All'epoca della presidenza di Luca Cordero di Montezemolo, la Ferrari ed il CONI strinsero una collaborazione che portò il Cavallino Rampante a sviluppare il bob per la Nazionale Italiana ai Giochi Olimpici Invernali del 2010. Un gruppo di tecnici di Maranello dette il proprio supporto soprattutto nella lavorazione del carbonio e dell'aerodinamica, con conoscenze travasate direttamente dalla F1. A guidare quel gruppo di lavoro c'era Ferdinando Cannizzo, oggi vincente direttore tecnico del programma Ferrari Hypercar, quello che ha dato alla luce la 499P, fresca di tre vittorie alla 24 Ore di Le Mans e di due titoli mondiali nel WEC.
Il racconto di Cannizzo
Ecco come Cannizzo raccontava quel progetto in un video dell'epoca diffuso dai canali ufficiali Ferrari: "Abbiamo iniziato a parlare con il CONI all'inizio del 2007. Abbiamo speso un po' di mesi per la selezione delle discipline, cioè capire in quali discipline sportive potevamo effettivamente dare il nostro contributo.
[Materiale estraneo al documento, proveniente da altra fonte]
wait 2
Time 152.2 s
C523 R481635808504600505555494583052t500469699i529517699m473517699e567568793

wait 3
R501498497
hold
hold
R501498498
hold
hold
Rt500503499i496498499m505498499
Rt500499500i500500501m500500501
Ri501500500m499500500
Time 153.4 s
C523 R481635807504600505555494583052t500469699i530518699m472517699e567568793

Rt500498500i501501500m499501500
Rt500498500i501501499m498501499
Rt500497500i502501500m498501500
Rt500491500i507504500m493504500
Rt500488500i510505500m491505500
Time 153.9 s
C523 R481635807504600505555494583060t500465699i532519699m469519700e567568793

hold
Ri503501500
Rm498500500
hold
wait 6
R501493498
Le attività sono partite verso la fine del 2007. Una parte iniziale del lavoro è stata l'integrazione tra i due team: il team del CONI e quello della Ferrari. Principalmente ci siamo organizzati cercando di selezionare un responsabile per progetto, cioè per disciplina sportiva, e abbiamo mantenuto dei leader di Ferrari sulle tre aree di prestazione che avevamo individuato, ovvero aerodinamica, struttura del veicolo e materiali.
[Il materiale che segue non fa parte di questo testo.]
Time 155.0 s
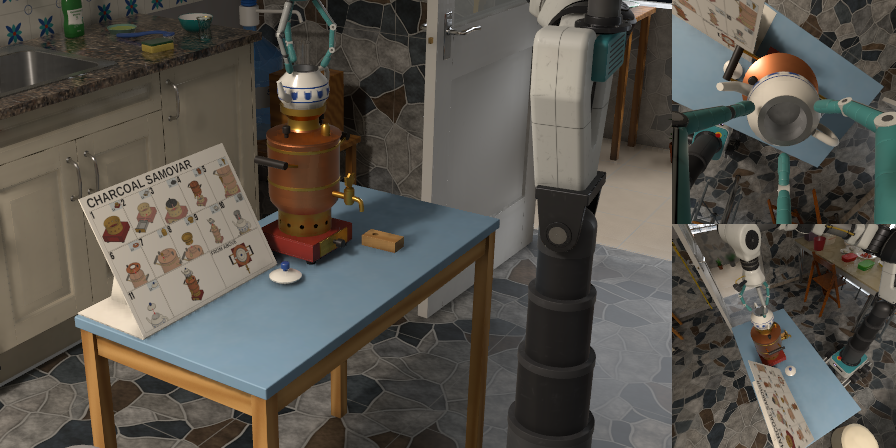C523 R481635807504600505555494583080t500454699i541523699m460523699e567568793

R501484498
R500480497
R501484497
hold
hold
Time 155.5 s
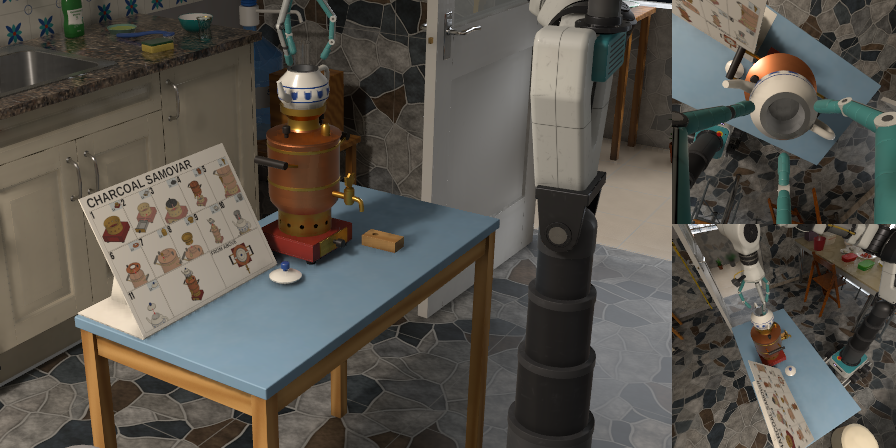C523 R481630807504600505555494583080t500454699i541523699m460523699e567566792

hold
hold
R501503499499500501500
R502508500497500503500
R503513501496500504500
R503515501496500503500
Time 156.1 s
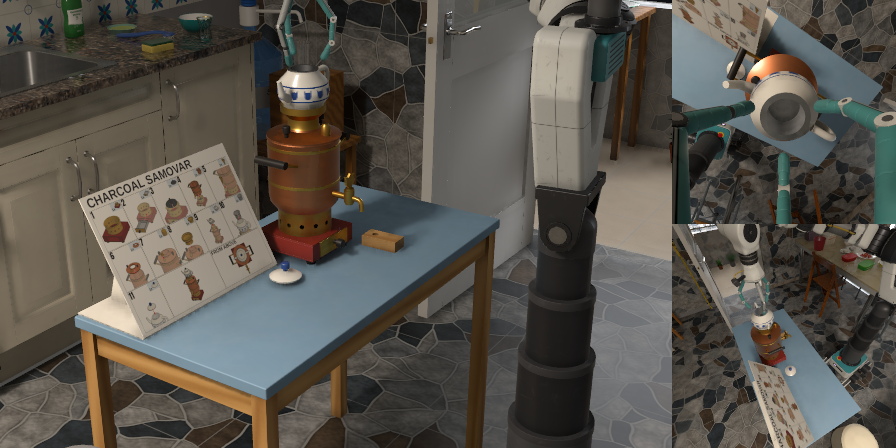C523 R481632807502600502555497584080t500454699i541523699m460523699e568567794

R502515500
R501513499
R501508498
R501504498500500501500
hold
I membri del gruppo sono stati principalmente scelti in base al proprio profilo ed in base al profilo professionale richiesto, ma non abbiamo sottovalutato l'attitudine e la loro passione per lo sport. E bisogna dire che alla fine la scelta è stata facile, perché trovare persone a cui piace lo sport non è difficile. Non è stato tanto difficile condividere questa esperienza con protagonisti diversi rispetto a quelli dell'automobilismo. Abbiamo esattamente portato su questo tipo di test l'esperienza che abbiamo costruito sia sulle vetture stradali che su quelle di F1. Abbiamo impostato i test con lo stesso rigore e con la stessa metodologia che usiamo in Formula 1, quindi briefing prima dei test con atleti e tecnici, briefing successivi ed il monitoraggio continuo e la discussione continua dopo ogni discesa per capire dagli atleti le loro sensazioni e se le modifiche apportate fossero vantaggiose oppure no, oltre a cosa percepivano. L'unica differenza con l'automobilismo era proprio la neve".
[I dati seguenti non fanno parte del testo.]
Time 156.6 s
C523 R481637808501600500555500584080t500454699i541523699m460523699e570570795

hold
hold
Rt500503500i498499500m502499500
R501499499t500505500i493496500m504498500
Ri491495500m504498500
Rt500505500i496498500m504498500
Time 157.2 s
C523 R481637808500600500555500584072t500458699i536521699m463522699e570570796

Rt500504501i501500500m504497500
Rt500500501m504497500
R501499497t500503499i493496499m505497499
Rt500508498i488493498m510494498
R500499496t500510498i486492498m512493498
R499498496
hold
L'avventura: oro ai Giochi Giovanili
La collaborazione sarebbe durata anni, estendendosi anche alle Olimpiadi Estive. Il patrimonio tecnologico della Ferrari sarebbe finito trasversalmente, nelle Olimpiadi degli anni a venire, tra Sci Alpino, Snowboard, Salto Speciale, Combinata Nordica e Short Track e le discipline estive di Canottaggio, Canoa\Kayak e Tiro con l’arco. Tornando ai Giochi Invernali, fu proprio Vancouver 2010 ad inaugurare la collaborazione con il bob a due, con l'Italia che si sarebbe classificata al 17° posto. Molto meglio sarebbe andata alle Olimpiadi Invernali Giovanili di Innsbruck 2012, dove Patrick Baumgartner e Alessandro Grande conquistarono la medaglia d'oro sul pezzo sviluppato da CONI e Ferrari.